Published February 08, 2008 09:04 pm - Seems the Chinese government, worried that the yellowish haze of pollution hanging over Beijing could turn off tourists during this summer’s Olympic games, has asked its Weather Modification Office to create cleansing rains.
Chinese leader needs Dr. Phil intervention
By Kelly Kazek
kelly@athensnews-courier.com
That Chinese prime minister Wen Jiabao — the one who is demanding sunshine for theBeijing Olympics — should give Dr. Phil a call. Apparently, he is suffering from a teensy obsessive-compulsive disorder.
Too many people in the country? Control reproductive choices.
Too many opinions? Stifle free speech (including punishing anyone who says maybe China shouldn’t oughta grant a permit to that Meat of Suspicious Origins vendor who wants to set up a cart outside the Olympic stadium).

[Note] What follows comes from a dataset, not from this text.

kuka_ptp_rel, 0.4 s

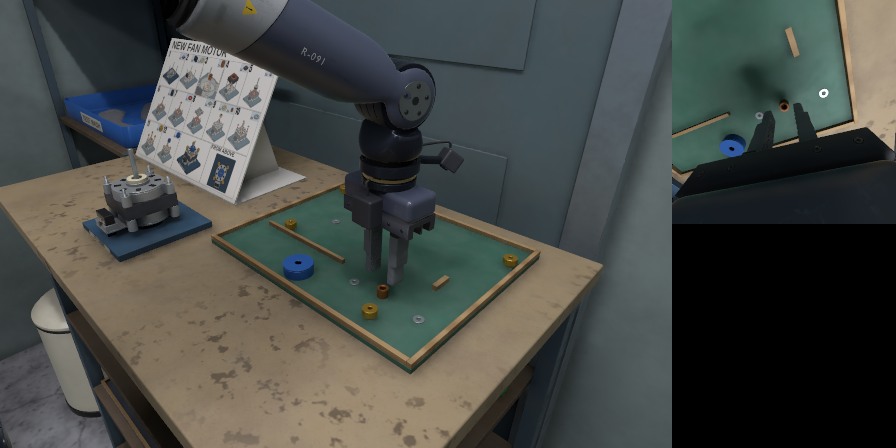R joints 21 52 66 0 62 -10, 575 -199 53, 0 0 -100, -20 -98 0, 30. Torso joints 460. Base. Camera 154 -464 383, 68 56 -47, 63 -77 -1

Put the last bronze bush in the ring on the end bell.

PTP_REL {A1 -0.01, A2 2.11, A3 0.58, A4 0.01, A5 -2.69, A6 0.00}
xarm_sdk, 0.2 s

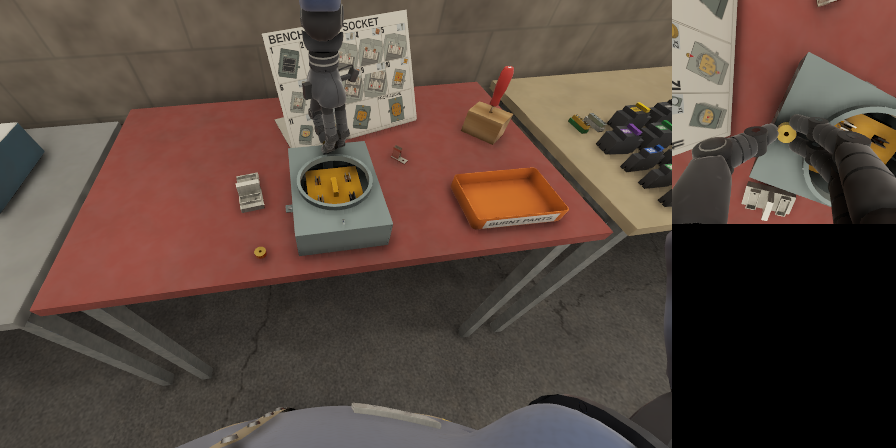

Concerned about Westernization? Flog anyone who says Chinese Idols don’t sing Aerosmith songs every bit as good as Kelly Pickler, and jail any child who shows up at school wearing one of those trendy, synthetic Hannah Montana wigs.
Too much rain? Flip an obscene gesture at Mother Nature and tell her you’ll be in charge of the weather from here on out, thank you.
Can you say “God complex?” Or maybe somebody’s been sniffing too much lead paint. Dr. Phil overlooked his meal ticket when he went after Britney: Here’s an entire country that needs an intervention. He’d have material for decades of shows and wouldn’t need Oprah to carry him anymore.
Seems the Chinese government, worried that the yellowish haze of pollution hanging over Beijing could turn off tourists during this summer’s Olympic games, has asked its Weather Modification Office to create cleansing rains.
Then, the WMO will be in charge of turning tourists’ frowns upside down by ensuring sunshine during the games.
And scientists say greenhouse gases cause global warming.
Hasn’t Jiabao ever seen that old margarine commercial and learned it’s not nice to fool with Mother Nature? (Or something like that)
Here in the South, we had endless days of sun during last summer’s drought and all we got in return was acres of dried-up corn, lakes you could drive four-wheelers across and water wars with neighboring states. True, I did notice fewer mosquitoes, but does having to buy less calamine lotion justify messin’ with things that ought not be messed with?
A country that can’t build a toy that doesn’t make kids pass out has no business making the weather.
I can’t imagine anything more disastrous, unless it’s United Airlines bright idea to outsource maintenance of its airplanes to China.
I can picture that meeting:
United Airlines Flunky: “But, Bob, didn’t China make those toy airplanes that turned out to be a choking hazard?”